Particularly the case since it's patent portfolios that are valuable more than individual patents. If they had a regular policy of small-percentage royalty share, a company could well end up with a portfolio of 10,000 patents that has maybe 15,000 or 20,000 royalty-share agreements attached to it. That would be hugely more risky to manage than just 10,000 patents owned by the company with no riders attached. For example, say the company wants to sell this portfolio. A sale of the portfolio could potentially be held up by any of those 15,000+ people objecting that the terms prejudice their contractual agreement to a share of revenue. A share of a patent's revenues is a valuable quasi-ownership interest guaranteed by some contract terms, so any sales or other dealings that might impact it could be challenged by the contract holder. Even if any challenge is ultimately unsuccessful, having your portfolio encumbered by tens of thousands of people with some kind of claim on it is undesirable.


It's the same story in US too. Many startups are desperate to build a patent portfolio. Those who can afford the lawyer fee, throw out big incentives to employees to patent left & right. Much of the stuff is crass. After a while I started hating the patent process at my work places (respected, popular companies).


Interesting. So they do have a reward system built in for employees as incentive to submit these 'drafts'. In addition to management routinely asking/encouraging this practice. Not surprising I guess, but nice to bring some specific details to light. Good on you.

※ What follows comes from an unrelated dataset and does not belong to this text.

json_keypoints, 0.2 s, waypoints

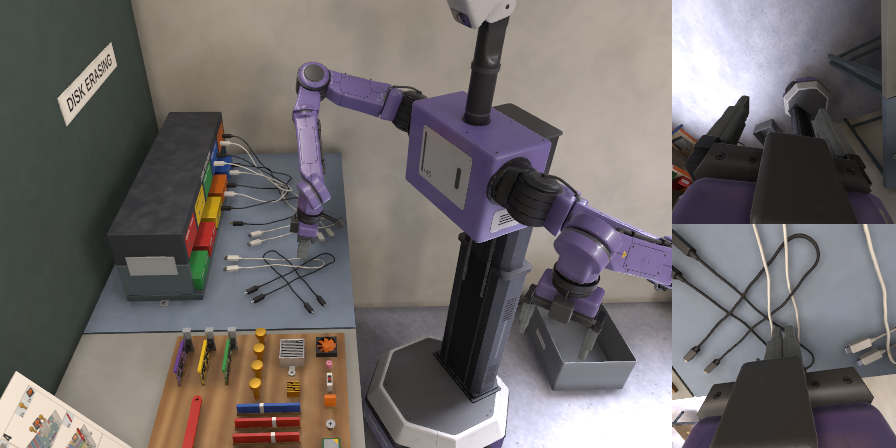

I have not, but was on teams/worked with people that had submitted and were awarded patents. These weren't scientists or researchers. One was not even a developer. I hate to give too many details, as litigious as this "beast" (your word, good description) is, but I would say that a very large percentage are just junk/obvious crap. There are quite a few divisions within IBM and some are obviously very much dedicated to research and high-end engineering (e.g. IBM Almaden). You would expect patents coming from there. However, when practitioners in services divisions "reinvent" the wheel on something trivial, document it sufficiently and vaguely enough (especially after it has been through cycles of lawyer-ese) ... and patents are issued, it is laughable.

Here is an example of one that is not exactly it (for reason stated above), but similar enough to illustrate absurdity: Think of a Firefox plug-in that would let you right-click at a certain point on a long web page (e.g. on a word, a highlighted paragraph, anyplace .. that is a couple pages down on a long news article) and choose "Bookmark". This would save a "Bookmark" to your toolbar that you could later click and it would not only take you to the web page, but also scroll you to the exact spot you were at before on the page.

This type of stupid simple functionality ... would actually be patented by IBM. Yes .. that functionality had already really existed in one form or another, from multiple methods, yet ... no other company had the absurd gall and audacity to try to actually patent it. You would now search this patent # on USPTO.gov and read it and be amazed at how absurdly abstract and broad this vague function would be described. I would guess it would take you 10-15 minutes of reading and deciphering to even begin to realize what it was for (and would be as stupid simple as what I mentioned above). This is IBM's patent machine.

I can't speak for IBM's research divisions, but I know of no quota for other IBM practitioners (say in one of their services divisions). It is a "badge of honor" in someways (or so they think for some of those folks that submit this stupid crap) as you do have a "Patents" section on the internal profile intranet where it lists if you are a (co)-creator of any patents. Of they hundreds I've seen on people's profile, I don't recall seeing anything meaningful. Mostly of the type that we talk about in places like this as "Patent Troll" material.


There are quite clearly quotas dictated from above, typically because IBM wants to win the "patent race" every year. If they feel Intel/Samsung/ContenderX will file more/fewer during the year, they adjust the pace, and your idea will be (de-)prioritized accordingy. This being said, patents are generally not entirely vacuous, as they come out of things that researchers are, in fact, working on.